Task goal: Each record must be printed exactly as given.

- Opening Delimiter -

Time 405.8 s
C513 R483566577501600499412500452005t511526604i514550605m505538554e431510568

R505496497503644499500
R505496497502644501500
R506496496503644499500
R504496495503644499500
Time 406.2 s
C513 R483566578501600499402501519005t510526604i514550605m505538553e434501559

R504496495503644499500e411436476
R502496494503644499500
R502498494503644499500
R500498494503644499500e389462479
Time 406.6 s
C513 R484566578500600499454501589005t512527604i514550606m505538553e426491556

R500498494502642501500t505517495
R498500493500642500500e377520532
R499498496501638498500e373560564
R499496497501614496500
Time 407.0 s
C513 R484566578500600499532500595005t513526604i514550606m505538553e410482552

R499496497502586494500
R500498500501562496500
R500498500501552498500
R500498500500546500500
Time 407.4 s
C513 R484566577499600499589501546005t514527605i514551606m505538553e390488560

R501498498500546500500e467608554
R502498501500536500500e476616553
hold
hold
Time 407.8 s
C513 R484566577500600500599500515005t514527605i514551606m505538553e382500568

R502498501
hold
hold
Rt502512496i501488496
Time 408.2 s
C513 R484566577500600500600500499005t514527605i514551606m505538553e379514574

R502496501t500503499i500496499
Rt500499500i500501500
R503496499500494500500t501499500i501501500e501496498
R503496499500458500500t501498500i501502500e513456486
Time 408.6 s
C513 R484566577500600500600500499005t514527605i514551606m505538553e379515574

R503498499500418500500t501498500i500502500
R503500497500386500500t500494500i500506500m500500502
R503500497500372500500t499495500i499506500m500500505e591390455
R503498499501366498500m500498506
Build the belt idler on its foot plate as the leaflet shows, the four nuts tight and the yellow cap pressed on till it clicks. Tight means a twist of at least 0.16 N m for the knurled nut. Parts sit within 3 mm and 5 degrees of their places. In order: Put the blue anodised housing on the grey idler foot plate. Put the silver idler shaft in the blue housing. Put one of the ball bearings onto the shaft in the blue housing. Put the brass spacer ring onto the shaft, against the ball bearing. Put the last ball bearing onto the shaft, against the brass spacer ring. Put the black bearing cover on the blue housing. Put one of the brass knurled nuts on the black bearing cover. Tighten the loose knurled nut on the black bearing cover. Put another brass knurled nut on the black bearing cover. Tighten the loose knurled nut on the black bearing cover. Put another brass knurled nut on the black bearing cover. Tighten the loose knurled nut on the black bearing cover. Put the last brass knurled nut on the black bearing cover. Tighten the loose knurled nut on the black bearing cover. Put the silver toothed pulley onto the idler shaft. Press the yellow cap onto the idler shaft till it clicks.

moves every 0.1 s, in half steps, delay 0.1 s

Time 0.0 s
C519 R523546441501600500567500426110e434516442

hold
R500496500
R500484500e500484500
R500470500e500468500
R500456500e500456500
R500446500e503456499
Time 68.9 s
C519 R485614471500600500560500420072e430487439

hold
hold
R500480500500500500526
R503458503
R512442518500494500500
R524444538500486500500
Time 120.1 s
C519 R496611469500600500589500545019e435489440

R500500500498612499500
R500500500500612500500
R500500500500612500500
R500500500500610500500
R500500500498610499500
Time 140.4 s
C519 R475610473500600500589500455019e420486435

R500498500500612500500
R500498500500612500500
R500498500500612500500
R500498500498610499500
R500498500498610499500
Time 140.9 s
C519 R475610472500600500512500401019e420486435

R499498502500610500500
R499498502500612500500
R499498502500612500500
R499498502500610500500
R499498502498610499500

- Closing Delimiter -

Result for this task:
Time 405.8 s
C513 R483566577501600499412500452005t511526604i514550605m505538554e431510568

R505496497503644499500
R505496497502644501500
R506496496503644499500
R504496495503644499500
Time 406.2 s
C513 R483566578501600499402501519005t510526604i514550605m505538553e434501559

R504496495503644499500e411436476
R502496494503644499500
R502498494503644499500
R500498494503644499500e389462479
Time 406.6 s
C513 R484566578500600499454501589005t512527604i514550606m505538553e426491556

R500498494502642501500t505517495
R498500493500642500500e377520532
R499498496501638498500e373560564
R499496497501614496500
Time 407.0 s
C513 R484566578500600499532500595005t513526604i514550606m505538553e410482552

R499496497502586494500
R500498500501562496500
R500498500501552498500
R500498500500546500500
Time 407.4 s
C513 R484566577499600499589501546005t514527605i514551606m505538553e390488560

R501498498500546500500e467608554
R502498501500536500500e476616553
hold
hold
Time 407.8 s
C513 R484566577500600500599500515005t514527605i514551606m505538553e382500568

R502498501
hold
hold
Rt502512496i501488496
Time 408.2 s
C513 R484566577500600500600500499005t514527605i514551606m505538553e379514574

R502496501t500503499i500496499
Rt500499500i500501500
R503496499500494500500t501499500i501501500e501496498
R503496499500458500500t501498500i501502500e513456486
Time 408.6 s
C513 R484566577500600500600500499005t514527605i514551606m505538553e379515574

R503498499500418500500t501498500i500502500
R503500497500386500500t500494500i500506500m500500502
R503500497500372500500t499495500i499506500m500500505e591390455
R503498499501366498500m500498506
Build the belt idler on its foot plate as the leaflet shows, the four nuts tight and the yellow cap pressed on till it clicks. Tight means a twist of at least 0.16 N m for the knurled nut. Parts sit within 3 mm and 5 degrees of their places. In order: Put the blue anodised housing on the grey idler foot plate. Put the silver idler shaft in the blue housing. Put one of the ball bearings onto the shaft in the blue housing. Put the brass spacer ring onto the shaft, against the ball bearing. Put the last ball bearing onto the shaft, against the brass spacer ring. Put the black bearing cover on the blue housing. Put one of the brass knurled nuts on the black bearing cover. Tighten the loose knurled nut on the black bearing cover. Put another brass knurled nut on the black bearing cover. Tighten the loose knurled nut on the black bearing cover. Put another brass knurled nut on the black bearing cover. Tighten the loose knurled nut on the black bearing cover. Put the last brass knurled nut on the black bearing cover. Tighten the loose knurled nut on the black bearing cover. Put the silver toothed pulley onto the idler shaft. Press the yellow cap onto the idler shaft till it clicks.

moves every 0.1 s, in half steps, delay 0.1 s

Time 0.0 s
C519 R523546441501600500567500426110e434516442

hold
R500496500
R500484500e500484500
R500470500e500468500
R500456500e500456500
R500446500e503456499
Time 68.9 s
C519 R485614471500600500560500420072e430487439

hold
hold
R500480500500500500526
R503458503
R512442518500494500500
R524444538500486500500
Time 120.1 s
C519 R496611469500600500589500545019e435489440

R500500500498612499500
R500500500500612500500
R500500500500612500500
R500500500500610500500
R500500500498610499500
Time 140.4 s
C519 R475610473500600500589500455019e420486435

R500498500500612500500
R500498500500612500500
R500498500500612500500
R500498500498610499500
R500498500498610499500
Time 140.9 s
C519 R475610472500600500512500401019e420486435

R499498502500610500500
R499498502500612500500
R499498502500612500500
R499498502500610500500
R499498502498610499500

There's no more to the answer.